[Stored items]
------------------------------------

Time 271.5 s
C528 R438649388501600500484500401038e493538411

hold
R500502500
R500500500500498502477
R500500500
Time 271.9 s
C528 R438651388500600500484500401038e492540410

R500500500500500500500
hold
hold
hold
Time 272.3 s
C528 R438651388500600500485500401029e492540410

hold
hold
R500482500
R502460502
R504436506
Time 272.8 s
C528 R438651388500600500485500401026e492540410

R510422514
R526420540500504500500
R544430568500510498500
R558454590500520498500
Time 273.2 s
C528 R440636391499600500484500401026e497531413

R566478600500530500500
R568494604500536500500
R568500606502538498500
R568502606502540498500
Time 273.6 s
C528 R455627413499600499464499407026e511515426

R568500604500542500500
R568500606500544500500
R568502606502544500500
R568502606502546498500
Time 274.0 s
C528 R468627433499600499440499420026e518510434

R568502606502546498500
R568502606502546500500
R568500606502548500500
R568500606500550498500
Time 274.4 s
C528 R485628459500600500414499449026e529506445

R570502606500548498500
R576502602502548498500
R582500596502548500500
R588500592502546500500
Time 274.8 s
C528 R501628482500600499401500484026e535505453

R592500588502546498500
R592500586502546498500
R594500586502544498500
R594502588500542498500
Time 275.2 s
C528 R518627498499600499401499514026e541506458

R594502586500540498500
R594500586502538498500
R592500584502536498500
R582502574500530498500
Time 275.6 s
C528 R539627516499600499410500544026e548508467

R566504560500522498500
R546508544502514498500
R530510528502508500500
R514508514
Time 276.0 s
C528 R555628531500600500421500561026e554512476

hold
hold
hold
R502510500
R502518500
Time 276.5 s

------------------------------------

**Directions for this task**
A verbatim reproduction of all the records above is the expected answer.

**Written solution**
Time 271.5 s
C528 R438649388501600500484500401038e493538411

hold
R500502500
R500500500500498502477
R500500500
Time 271.9 s
C528 R438651388500600500484500401038e492540410

R500500500500500500500
hold
hold
hold
Time 272.3 s
C528 R438651388500600500485500401029e492540410

hold
hold
R500482500
R502460502
R504436506
Time 272.8 s
C528 R438651388500600500485500401026e492540410

R510422514
R526420540500504500500
R544430568500510498500
R558454590500520498500
Time 273.2 s
C528 R440636391499600500484500401026e497531413

R566478600500530500500
R568494604500536500500
R568500606502538498500
R568502606502540498500
Time 273.6 s
C528 R455627413499600499464499407026e511515426

R568500604500542500500
R568500606500544500500
R568502606502544500500
R568502606502546498500
Time 274.0 s
C528 R468627433499600499440499420026e518510434

R568502606502546498500
R568502606502546500500
R568500606502548500500
R568500606500550498500
Time 274.4 s
C528 R485628459500600500414499449026e529506445

R570502606500548498500
R576502602502548498500
R582500596502548500500
R588500592502546500500
Time 274.8 s
C528 R501628482500600499401500484026e535505453

R592500588502546498500
R592500586502546498500
R594500586502544498500
R594502588500542498500
Time 275.2 s
C528 R518627498499600499401499514026e541506458

R594502586500540498500
R594500586502538498500
R592500584502536498500
R582502574500530498500
Time 275.6 s
C528 R539627516499600499410500544026e548508467

R566504560500522498500
R546508544502514498500
R530510528502508500500
R514508514
Time 276.0 s
C528 R555628531500600500421500561026e554512476

hold
hold
hold
R502510500
R502518500
Time 276.5 s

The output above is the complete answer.